Franz Lindenmayr / Mensch und Höhle
Höhlenphotoexperimente
- Schädelstättenbild
In einem Essay mit dem Titel "Bilder" ließ sich Halldór Laxness, der spätere Literaturnobelpreisträger aus Island, ausführlich über moderne Kunst aus. Aus der damaligen Sicht heraus kanzelt er ziemlich hoffärtig alles ab, was nicht zu seinem Kunstbegriff paßt. Ein Bild sei, "spaßeshalber" gesagt, die "die Nachahmung eines Gegenstandes". Damit kann er leicht alles niedermachen, was nur Nachahmung sein will. Offenbar schätzte er damals besonders den Photoapparat und das damit gemachte Photo. "Es besteht ein himmelweiter Unterschied zwischen einem manuell angefertigten und mit Hilfe eines Apparates angefertigten Bild - das heißt einem Bild, das mit einem primitiven Werkzeug wie einem Bleistift oder Pinsel angefertigt wurde, und einem Bild, das mit einem vollkommenen Werkzeug wie einem Photoapparat aufgenommen wurde, also zwischen einem gemachten und einem aufgenommenen Bild." (Laxness, S. 137) Und er schwadroniert dann weiter: "Was könnten wir denn sonst noch von einem Bild erwarten oder verlangen außer der Eigenschaft, das Aussehen der Gegenstände so nachzuahmen, wie sie dem allgemeinen Betrachter, dem nicht subjektiven Auge, erscheinen?" Den "allgemeinen Betrachter" gibt es gar nicht, er ist nur eine erfundene Abstraktionsfigur, um sich über alle anderen hinauszuheben.

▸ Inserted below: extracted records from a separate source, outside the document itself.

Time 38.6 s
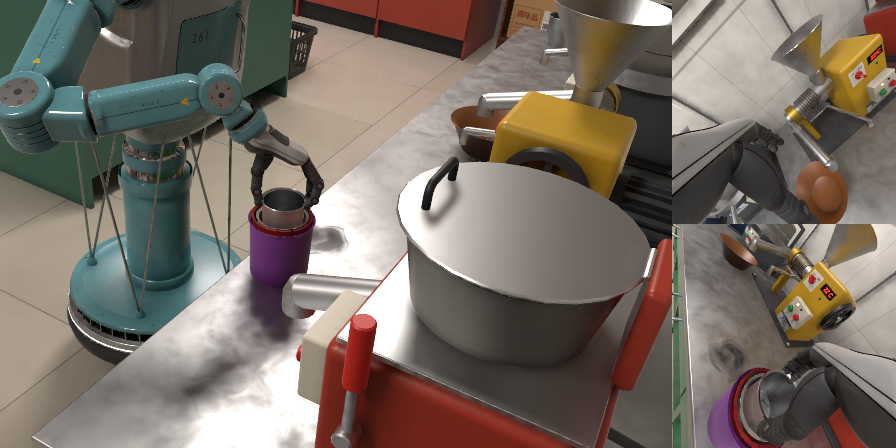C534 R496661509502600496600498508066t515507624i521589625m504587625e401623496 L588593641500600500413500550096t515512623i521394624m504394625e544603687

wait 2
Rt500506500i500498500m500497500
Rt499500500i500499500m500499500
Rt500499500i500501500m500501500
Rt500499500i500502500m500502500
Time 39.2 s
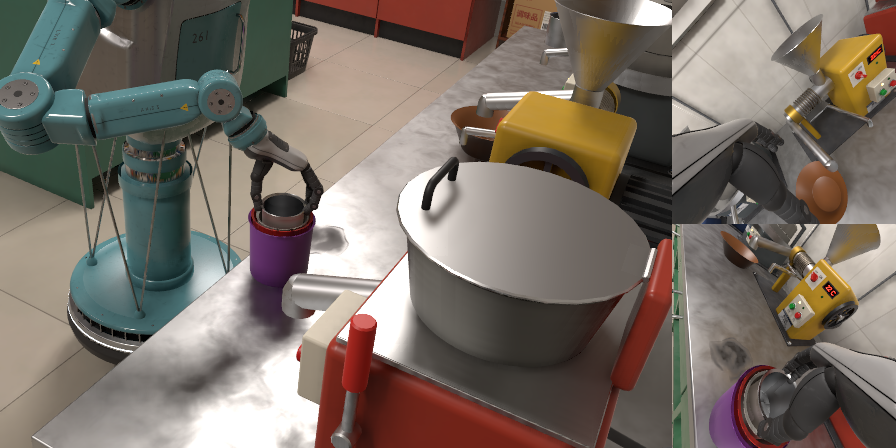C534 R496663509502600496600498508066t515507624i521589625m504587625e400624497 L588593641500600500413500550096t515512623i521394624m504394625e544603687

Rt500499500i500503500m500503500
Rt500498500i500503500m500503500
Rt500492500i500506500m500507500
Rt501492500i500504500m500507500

In dem Essay "Japanisches Glück" erzählt Wilhelm Schmid von einem Steingarten im Ryoanji-Tempel in Kyoto. Vierzehn Steine sind in einem geharkten Kies zu sehen. Vom anderen Ende des Gartens aus wird ein 15. Stein sichtbar, der vorher verborgen war - "und beim Blick zurück sind es doch wieder nur vierzehn Steine". Alles hängt an der Perspektive. "Daß etwas unsichtbar und dennoch da sein kann: Das ist die Lektion dieses Gartens".

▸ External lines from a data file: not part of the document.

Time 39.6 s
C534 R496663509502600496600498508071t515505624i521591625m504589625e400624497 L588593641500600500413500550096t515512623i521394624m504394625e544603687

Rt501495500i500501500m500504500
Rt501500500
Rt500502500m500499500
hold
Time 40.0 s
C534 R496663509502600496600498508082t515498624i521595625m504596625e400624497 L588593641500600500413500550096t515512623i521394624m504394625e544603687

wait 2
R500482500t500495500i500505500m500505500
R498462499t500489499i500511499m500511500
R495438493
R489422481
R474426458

Das ist wohl auch der eher spürbare, denn sichtbare Kern der Höhlenphotographie. Natürlicherweise ist es finster in den tiefen Höhlen. Es gibt dort kein Licht zum Photographieren. Wir sind es, die dort Helligkeit hineintragen und anknipsen, anzünden, auch wieder auslöschen. Es gibt keine "objektive" Sichtweise. Und sind die Bilder einmal im Kasten, dann man sie auch wieder immer wieder anders ansehen, etwas mit ihnen machen, man kann sie genauso gut auf den Kopf stellen, sie verfärben, verzerren und was sonst noch.

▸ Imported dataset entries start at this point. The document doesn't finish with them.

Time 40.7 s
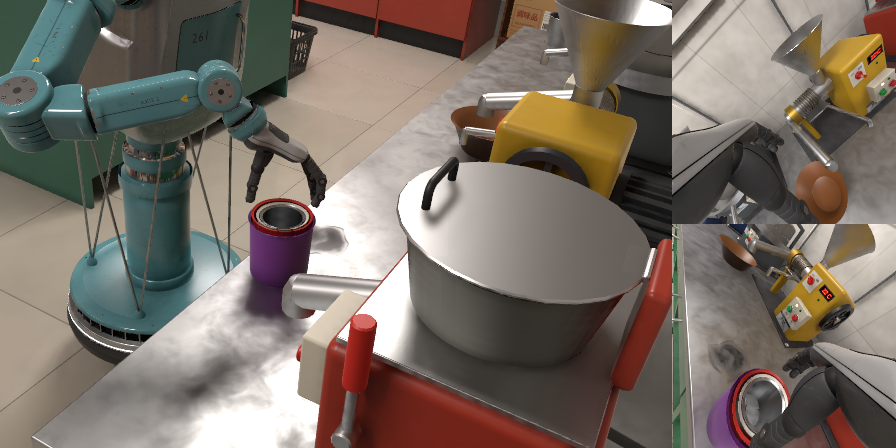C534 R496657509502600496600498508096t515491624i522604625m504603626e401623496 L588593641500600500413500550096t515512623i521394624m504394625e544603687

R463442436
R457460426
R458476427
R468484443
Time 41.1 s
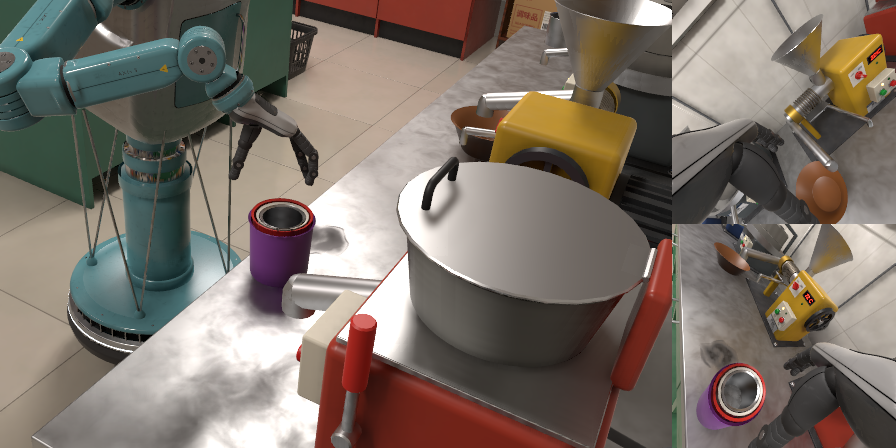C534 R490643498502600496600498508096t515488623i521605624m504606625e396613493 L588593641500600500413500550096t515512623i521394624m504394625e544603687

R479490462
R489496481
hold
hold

Eine Zeitcharakterisierung von Halldór von damals scheint mir noch heute zuzutreffen: "Im Augenblick sind die Galionsfiguren der Krämerklasse diejenigen, die Völker und Heere herrschen." Und dagegen hält er die "Männer", von Frauen redet er noch nicht, "die mit allen Monstern und Ungeheuern zwischen Himmel und Erde gerungen haben (Hier spricht wohl das Isländische!), um dann den innersten Kern aller menschlichen Natur, die stärksten und empfindlichsten Geheimnisse ganzer Länder und Völker in ihren Atemzügen zum Ausdruck bringen zu können".
Die Höhlenphotographen sind wohl die, die mit der Dunkelheit zum Beispiel "kämpfen". Öfters scheitern, aber gelegentlich auch noch gute Ergebnisse aus dem Bauch der Erde wieder mitbringen. Und gelegentlich auch zeigen.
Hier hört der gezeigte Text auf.